The reason we ended up in London this summer was my daughters’ passion for anything Harry Potter. Over the years the two of them read and re-read the books many times, and watched all the movies repeatedly. For several years on Halloween they dressed up as characters from the series. When young, they dressed up as “good” characters such as Hermione. Later, as they entered their teens, they preferred to dress up as more wicked, goth-looking Death Eaters.

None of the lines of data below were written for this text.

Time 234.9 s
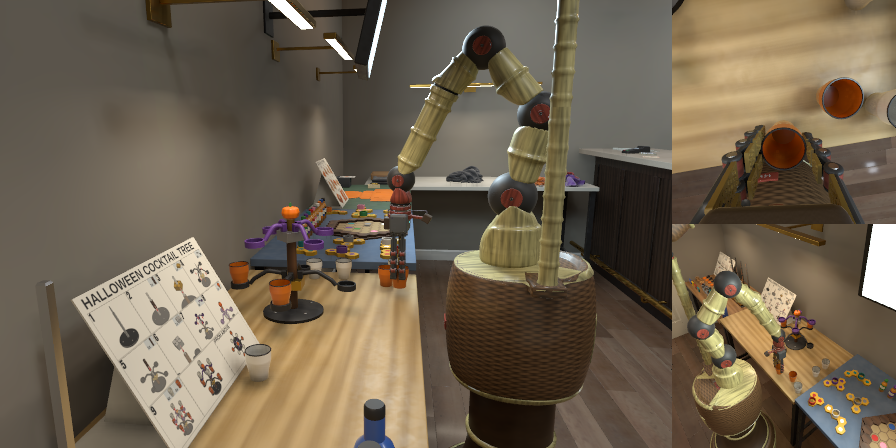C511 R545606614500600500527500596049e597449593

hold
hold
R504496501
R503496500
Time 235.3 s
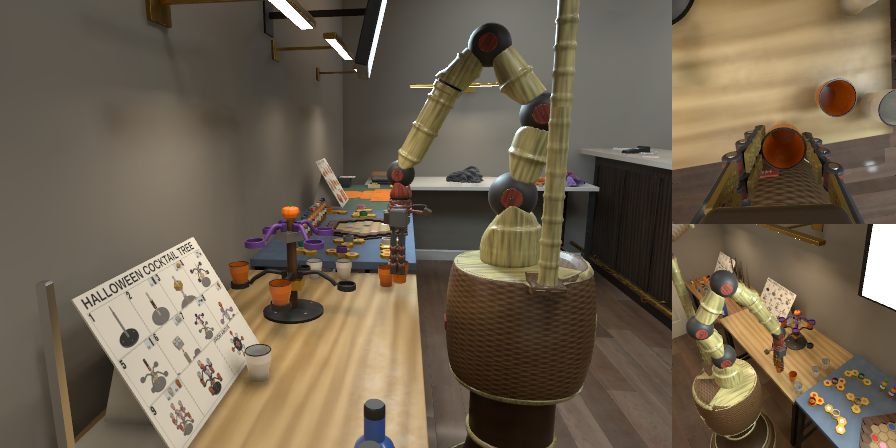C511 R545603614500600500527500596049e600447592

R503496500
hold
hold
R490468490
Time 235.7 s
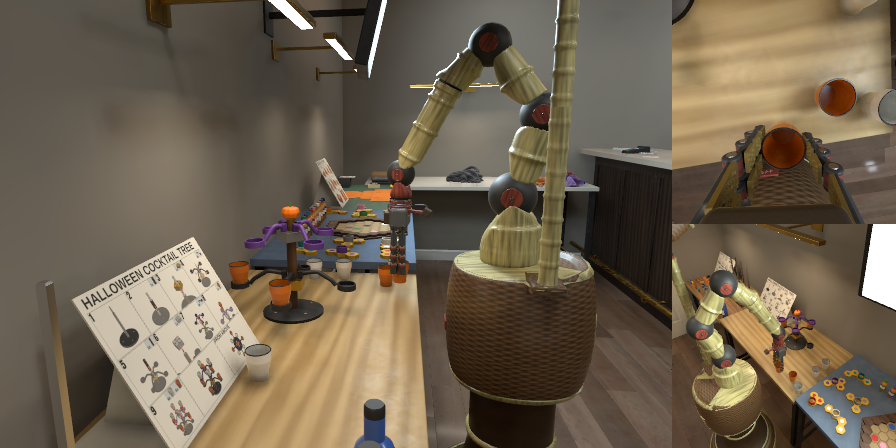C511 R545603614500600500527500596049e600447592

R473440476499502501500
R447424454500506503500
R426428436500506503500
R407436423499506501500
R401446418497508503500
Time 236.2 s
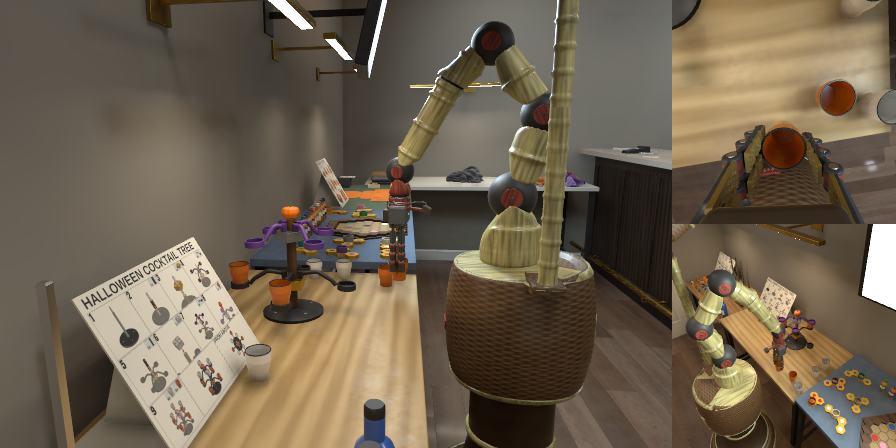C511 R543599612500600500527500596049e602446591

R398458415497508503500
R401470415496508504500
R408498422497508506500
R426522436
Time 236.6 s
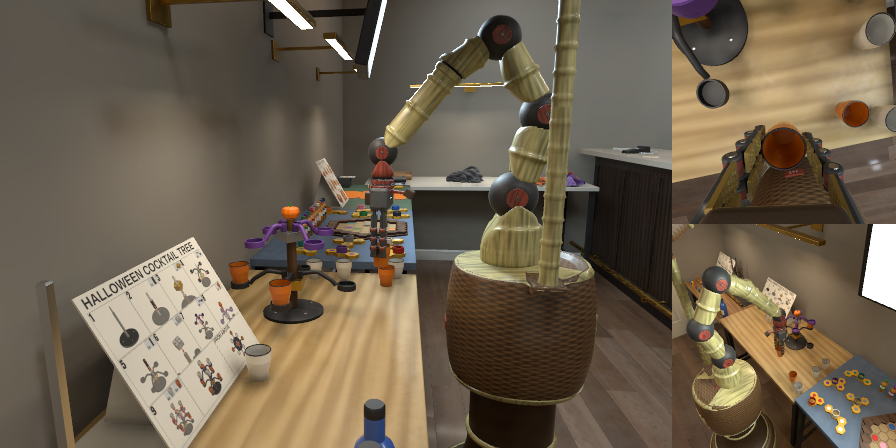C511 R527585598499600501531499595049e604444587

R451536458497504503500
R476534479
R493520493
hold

A few years ago they forced us to visit Disney World, where we spent a couple of LONG days pacing up and down Diagon Alley. The girls coerced us into standing FIVE TIMES in the exceedingly long lines leading to Olivander’s Wand Shop. They hoped that a wand will choose them, as it did all young wizards. Little scientists as they were, they soon realized that the wands seemed to have a pattern: they always picked kids from a specific part of the store, one time a boy, the next a girl. And so, on the fifth attempt, my girls managed to squeeze right into that golden spot. Lo and behold, viola! — a wand picked one of them! A rather expensive one at that, as we later learned at the checkout counter…
This year, after much begging, the kids finally got their way. When summer came, we all made a pilgrimage to the Mecca of Pottermanina. Fresh off the plane, exhausted from a long flight and completely jet lagged, we had to hike all the way to King’s Cross Station to look for Platform 9 3/4. Those of us who were concerned it’ll be hard to spot soon realized there was nothing to worry about. There it was, right next to the Potter gift shop, at the end of a super-long line of giddy tourists. There were actually two or three 9 ¾ platforms, one next to the other. Each had it’s own line and half a shopping cart (the other half supposedly disappearing into the wall), flashed again and again by professional and amateur photographers alike.
The next day we went to Leadenhall Market, the filming location for Hogs Head:
Then we crossed Millennium Bridge. This is the bridge the Death Eaters destroyed in Harry Potter and the Half-Blood Prince:
When we went to the London Zoo a few days later, our very first stop was naturally the reptile exhibition:
Not surprisingly, this beautiful village appeared in several movies. To my kids, however, only the Potter movies mattered. And of all the nice houses, only one was worth a thorough look. The building they cared about appeared in the Philosopher’s Stone, where it was featured as the outside of the Potter birth home at Godric’s Hollow:
Sadly, we couldn’t visit Lacock Abbey, another Potter shooting location. The abbey was closed when we arrived.
Of course a Potter trip could not be complete without a day at the Warner Bros. Studios. But that, I think, is worth its own post.